At $1,000, it would still be more expensive than the average home computer, but that's the price point below which personalized medicine is considered far more economically viable. The lower the cost of genomic sequencing, the greater the shift analysts expect to see in the allocation of research funds toward the consumer market, says Timothy McCandless, an analyst at Bel Air Investment Advisors in Los Angeles. The dramatic drop in costs over the past five years has already sparked demand for applications in other areas such as agriculture, where genetic information can be used to breed more drought- and pest-resistant crops and livestock prized for certain types of meat. The push toward biofuels also makes the technology relevant for energy applications.

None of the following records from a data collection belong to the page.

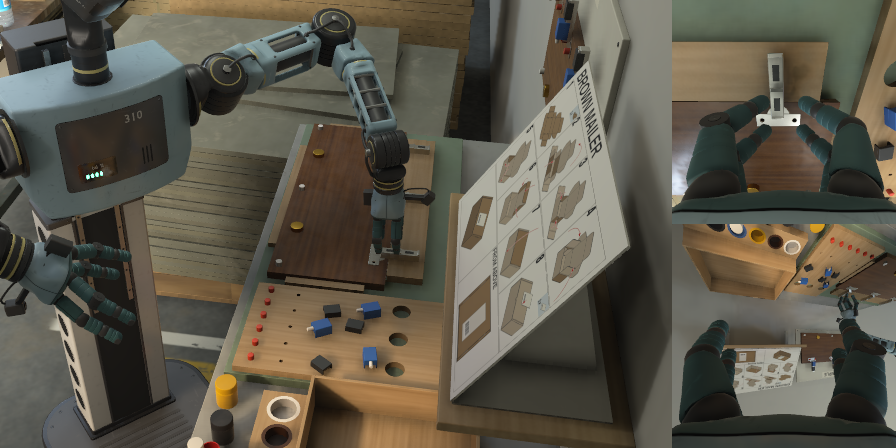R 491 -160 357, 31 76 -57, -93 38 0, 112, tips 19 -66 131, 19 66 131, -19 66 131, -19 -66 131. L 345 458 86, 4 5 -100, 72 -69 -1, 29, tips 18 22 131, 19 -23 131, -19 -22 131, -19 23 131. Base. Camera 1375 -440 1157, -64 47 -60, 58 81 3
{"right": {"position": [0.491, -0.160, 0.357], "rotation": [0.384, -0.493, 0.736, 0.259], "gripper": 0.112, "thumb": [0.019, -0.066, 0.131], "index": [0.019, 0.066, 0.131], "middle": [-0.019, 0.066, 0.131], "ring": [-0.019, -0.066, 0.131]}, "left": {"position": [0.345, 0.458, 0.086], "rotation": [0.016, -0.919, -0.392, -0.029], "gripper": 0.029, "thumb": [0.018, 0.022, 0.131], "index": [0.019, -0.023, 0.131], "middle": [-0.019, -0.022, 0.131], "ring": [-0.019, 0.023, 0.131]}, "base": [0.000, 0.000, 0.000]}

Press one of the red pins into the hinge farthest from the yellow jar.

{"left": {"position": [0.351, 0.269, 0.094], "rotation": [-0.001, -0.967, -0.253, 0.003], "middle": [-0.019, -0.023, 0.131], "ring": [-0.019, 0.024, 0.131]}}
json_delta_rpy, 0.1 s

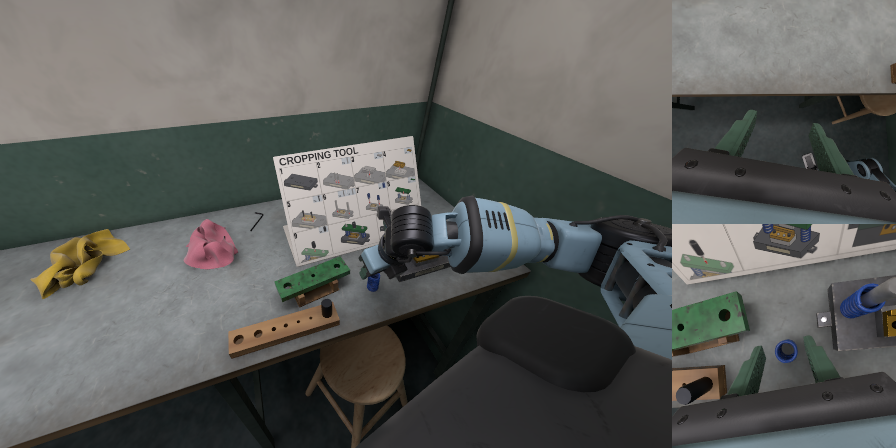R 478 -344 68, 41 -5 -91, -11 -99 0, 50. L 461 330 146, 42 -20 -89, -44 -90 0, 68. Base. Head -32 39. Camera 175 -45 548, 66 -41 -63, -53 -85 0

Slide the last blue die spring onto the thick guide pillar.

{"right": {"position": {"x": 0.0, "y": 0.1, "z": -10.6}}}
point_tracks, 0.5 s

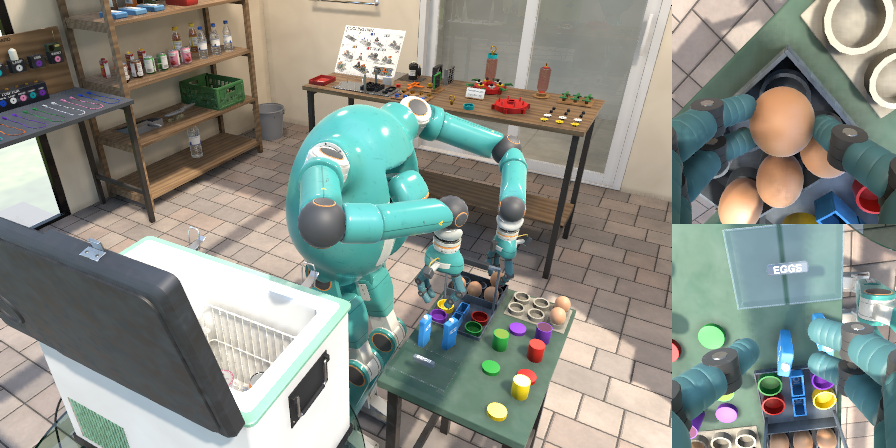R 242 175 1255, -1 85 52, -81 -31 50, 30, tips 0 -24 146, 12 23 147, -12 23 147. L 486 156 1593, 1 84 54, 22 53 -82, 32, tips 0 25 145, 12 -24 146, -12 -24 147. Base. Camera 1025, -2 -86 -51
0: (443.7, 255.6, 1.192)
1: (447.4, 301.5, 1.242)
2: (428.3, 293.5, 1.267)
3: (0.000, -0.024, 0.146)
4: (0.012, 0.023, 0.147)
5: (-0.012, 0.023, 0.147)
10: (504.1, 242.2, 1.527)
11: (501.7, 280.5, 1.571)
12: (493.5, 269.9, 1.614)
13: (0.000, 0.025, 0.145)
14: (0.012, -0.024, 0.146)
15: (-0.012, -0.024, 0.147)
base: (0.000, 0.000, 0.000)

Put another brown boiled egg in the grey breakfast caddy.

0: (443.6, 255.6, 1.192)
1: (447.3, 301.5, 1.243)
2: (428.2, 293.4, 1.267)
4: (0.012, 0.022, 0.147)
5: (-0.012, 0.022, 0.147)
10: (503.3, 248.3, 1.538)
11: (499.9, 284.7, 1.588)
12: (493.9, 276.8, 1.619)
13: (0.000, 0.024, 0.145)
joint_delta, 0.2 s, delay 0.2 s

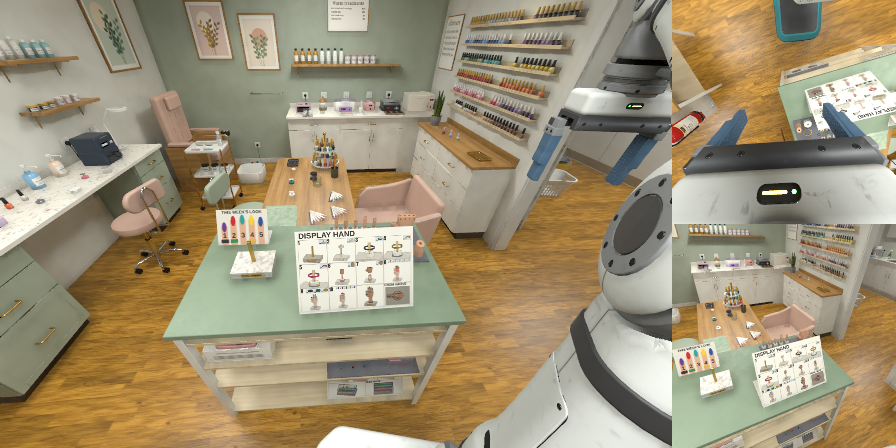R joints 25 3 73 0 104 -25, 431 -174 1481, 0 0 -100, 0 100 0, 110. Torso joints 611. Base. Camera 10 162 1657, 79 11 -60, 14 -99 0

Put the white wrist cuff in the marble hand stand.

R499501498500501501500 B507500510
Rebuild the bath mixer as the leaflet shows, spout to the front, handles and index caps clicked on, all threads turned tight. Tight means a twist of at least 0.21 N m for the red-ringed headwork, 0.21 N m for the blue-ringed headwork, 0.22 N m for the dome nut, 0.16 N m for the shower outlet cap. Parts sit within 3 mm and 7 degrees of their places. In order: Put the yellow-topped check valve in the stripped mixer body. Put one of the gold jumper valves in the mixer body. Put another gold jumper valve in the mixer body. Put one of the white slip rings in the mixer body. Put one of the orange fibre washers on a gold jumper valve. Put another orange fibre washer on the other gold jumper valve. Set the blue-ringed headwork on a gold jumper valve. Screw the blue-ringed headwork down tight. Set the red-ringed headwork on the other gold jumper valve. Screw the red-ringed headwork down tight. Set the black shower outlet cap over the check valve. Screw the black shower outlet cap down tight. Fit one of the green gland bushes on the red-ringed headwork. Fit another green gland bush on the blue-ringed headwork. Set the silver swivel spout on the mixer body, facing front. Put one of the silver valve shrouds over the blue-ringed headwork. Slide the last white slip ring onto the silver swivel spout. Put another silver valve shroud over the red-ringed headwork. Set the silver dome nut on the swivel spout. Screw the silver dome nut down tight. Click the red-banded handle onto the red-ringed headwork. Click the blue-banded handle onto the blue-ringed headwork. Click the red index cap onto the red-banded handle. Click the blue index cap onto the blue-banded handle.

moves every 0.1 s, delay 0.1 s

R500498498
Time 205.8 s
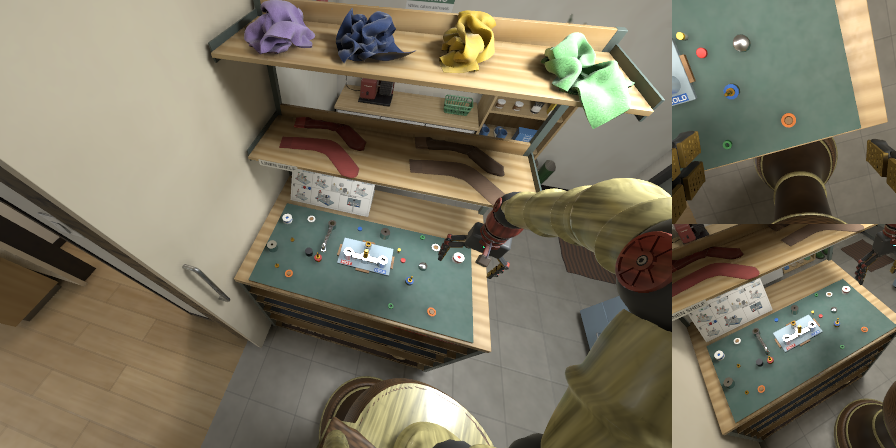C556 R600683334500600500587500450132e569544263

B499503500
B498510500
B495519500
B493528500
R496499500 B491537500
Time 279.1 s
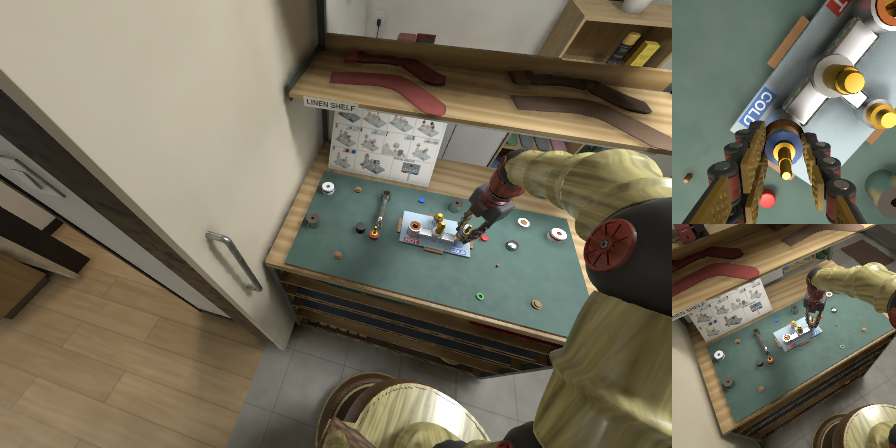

Drug companies have been reluctant to embrace personalized medicine because it's easier to sell a less-targeted drug to a broader population than to market more narrowly applied drugs to smaller populations.

When Merck (MRK) voluntarily pulled its blockbuster arthritis drug Vioxx from the market in 2004 in the face of mounting evidence of side effects such as heart attacks, it served as a catalyst to get other pharmaceutical manufacturers and the U.S. Food & Drug Administration (FDA) to think more seriously about the viability of personalized medicine, says McCandless.

To be clear, several years of increasingly fine-tuned diagnostic and clinical research will be needed before personalized medicine are available to the extent that it might quickly identify the optimal treatment for Christine Hanson's breast cancer. The process remains in a stage akin to batting practice before an actual baseball game, says Jonathan Groberg, an analyst at Macquarie Research Equities.